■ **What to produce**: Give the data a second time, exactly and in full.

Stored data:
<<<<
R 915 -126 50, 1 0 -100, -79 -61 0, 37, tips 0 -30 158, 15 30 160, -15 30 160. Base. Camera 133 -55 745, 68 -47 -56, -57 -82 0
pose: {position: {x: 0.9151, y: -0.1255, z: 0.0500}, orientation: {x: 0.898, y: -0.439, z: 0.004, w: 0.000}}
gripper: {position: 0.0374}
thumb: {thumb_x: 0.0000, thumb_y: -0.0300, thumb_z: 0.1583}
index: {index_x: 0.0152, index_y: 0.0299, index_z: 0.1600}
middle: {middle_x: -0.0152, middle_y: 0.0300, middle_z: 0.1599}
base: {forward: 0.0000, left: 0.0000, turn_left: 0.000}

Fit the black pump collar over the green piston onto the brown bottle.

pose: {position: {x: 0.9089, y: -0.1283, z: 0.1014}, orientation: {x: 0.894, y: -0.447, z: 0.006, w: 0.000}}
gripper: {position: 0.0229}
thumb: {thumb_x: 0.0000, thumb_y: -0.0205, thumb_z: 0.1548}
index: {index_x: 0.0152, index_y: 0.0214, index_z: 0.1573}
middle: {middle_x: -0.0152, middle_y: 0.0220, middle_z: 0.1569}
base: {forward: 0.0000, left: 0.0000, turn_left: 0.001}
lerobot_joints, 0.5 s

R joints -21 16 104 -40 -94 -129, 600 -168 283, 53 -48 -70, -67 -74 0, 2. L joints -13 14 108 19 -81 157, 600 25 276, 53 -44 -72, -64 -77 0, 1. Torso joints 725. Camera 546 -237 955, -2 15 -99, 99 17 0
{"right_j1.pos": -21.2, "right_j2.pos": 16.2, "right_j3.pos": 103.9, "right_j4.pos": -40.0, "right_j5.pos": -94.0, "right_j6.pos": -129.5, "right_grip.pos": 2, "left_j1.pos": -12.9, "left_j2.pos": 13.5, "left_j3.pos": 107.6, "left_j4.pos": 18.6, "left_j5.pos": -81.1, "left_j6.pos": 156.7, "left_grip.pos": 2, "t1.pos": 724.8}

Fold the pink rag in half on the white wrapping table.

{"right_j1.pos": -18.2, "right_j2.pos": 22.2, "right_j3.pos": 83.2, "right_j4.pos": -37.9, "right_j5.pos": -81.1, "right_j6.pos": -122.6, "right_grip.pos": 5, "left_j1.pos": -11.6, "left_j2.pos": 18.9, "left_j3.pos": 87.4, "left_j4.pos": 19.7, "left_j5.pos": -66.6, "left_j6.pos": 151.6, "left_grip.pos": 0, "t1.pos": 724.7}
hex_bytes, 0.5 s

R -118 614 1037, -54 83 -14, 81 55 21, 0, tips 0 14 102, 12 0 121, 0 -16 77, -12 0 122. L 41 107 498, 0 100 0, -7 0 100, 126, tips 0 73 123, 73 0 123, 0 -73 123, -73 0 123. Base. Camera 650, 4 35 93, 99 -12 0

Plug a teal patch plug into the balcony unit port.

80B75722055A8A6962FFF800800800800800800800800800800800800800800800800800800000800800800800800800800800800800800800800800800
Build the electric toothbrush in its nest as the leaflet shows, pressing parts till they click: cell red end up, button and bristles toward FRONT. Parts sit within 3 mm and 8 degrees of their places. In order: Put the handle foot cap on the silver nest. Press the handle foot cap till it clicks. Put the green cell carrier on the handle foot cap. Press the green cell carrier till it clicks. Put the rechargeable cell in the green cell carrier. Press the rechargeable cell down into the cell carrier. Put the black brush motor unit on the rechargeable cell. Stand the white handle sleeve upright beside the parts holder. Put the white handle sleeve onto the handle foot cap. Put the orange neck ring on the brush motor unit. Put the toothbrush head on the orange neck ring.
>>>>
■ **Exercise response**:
R 915 -126 50, 1 0 -100, -79 -61 0, 37, tips 0 -30 158, 15 30 160, -15 30 160. Base. Camera 133 -55 745, 68 -47 -56, -57 -82 0
pose: {position: {x: 0.9151, y: -0.1255, z: 0.0500}, orientation: {x: 0.898, y: -0.439, z: 0.004, w: 0.000}}
gripper: {position: 0.0374}
thumb: {thumb_x: 0.0000, thumb_y: -0.0300, thumb_z: 0.1583}
index: {index_x: 0.0152, index_y: 0.0299, index_z: 0.1600}
middle: {middle_x: -0.0152, middle_y: 0.0300, middle_z: 0.1599}
base: {forward: 0.0000, left: 0.0000, turn_left: 0.000}

Fit the black pump collar over the green piston onto the brown bottle.

pose: {position: {x: 0.9089, y: -0.1283, z: 0.1014}, orientation: {x: 0.894, y: -0.447, z: 0.006, w: 0.000}}
gripper: {position: 0.0229}
thumb: {thumb_x: 0.0000, thumb_y: -0.0205, thumb_z: 0.1548}
index: {index_x: 0.0152, index_y: 0.0214, index_z: 0.1573}
middle: {middle_x: -0.0152, middle_y: 0.0220, middle_z: 0.1569}
base: {forward: 0.0000, left: 0.0000, turn_left: 0.001}
lerobot_joints, 0.5 s

R joints -21 16 104 -40 -94 -129, 600 -168 283, 53 -48 -70, -67 -74 0, 2. L joints -13 14 108 19 -81 157, 600 25 276, 53 -44 -72, -64 -77 0, 1. Torso joints 725. Camera 546 -237 955, -2 15 -99, 99 17 0
{"right_j1.pos": -21.2, "right_j2.pos": 16.2, "right_j3.pos": 103.9, "right_j4.pos": -40.0, "right_j5.pos": -94.0, "right_j6.pos": -129.5, "right_grip.pos": 2, "left_j1.pos": -12.9, "left_j2.pos": 13.5, "left_j3.pos": 107.6, "left_j4.pos": 18.6, "left_j5.pos": -81.1, "left_j6.pos": 156.7, "left_grip.pos": 2, "t1.pos": 724.8}

Fold the pink rag in half on the white wrapping table.

{"right_j1.pos": -18.2, "right_j2.pos": 22.2, "right_j3.pos": 83.2, "right_j4.pos": -37.9, "right_j5.pos": -81.1, "right_j6.pos": -122.6, "right_grip.pos": 5, "left_j1.pos": -11.6, "left_j2.pos": 18.9, "left_j3.pos": 87.4, "left_j4.pos": 19.7, "left_j5.pos": -66.6, "left_j6.pos": 151.6, "left_grip.pos": 0, "t1.pos": 724.7}
hex_bytes, 0.5 s

R -118 614 1037, -54 83 -14, 81 55 21, 0, tips 0 14 102, 12 0 121, 0 -16 77, -12 0 122. L 41 107 498, 0 100 0, -7 0 100, 126, tips 0 73 123, 73 0 123, 0 -73 123, -73 0 123. Base. Camera 650, 4 35 93, 99 -12 0

Plug a teal patch plug into the balcony unit port.

80B75722055A8A6962FFF800800800800800800800800800800800800800800800800800800000800800800800800800800800800800800800800800800
Build the electric toothbrush in its nest as the leaflet shows, pressing parts till they click: cell red end up, button and bristles toward FRONT. Parts sit within 3 mm and 8 degrees of their places. In order: Put the handle foot cap on the silver nest. Press the handle foot cap till it clicks. Put the green cell carrier on the handle foot cap. Press the green cell carrier till it clicks. Put the rechargeable cell in the green cell carrier. Press the rechargeable cell down into the cell carrier. Put the black brush motor unit on the rechargeable cell. Stand the white handle sleeve upright beside the parts holder. Put the white handle sleeve onto the handle foot cap. Put the orange neck ring on the brush motor unit. Put the toothbrush head on the orange neck ring.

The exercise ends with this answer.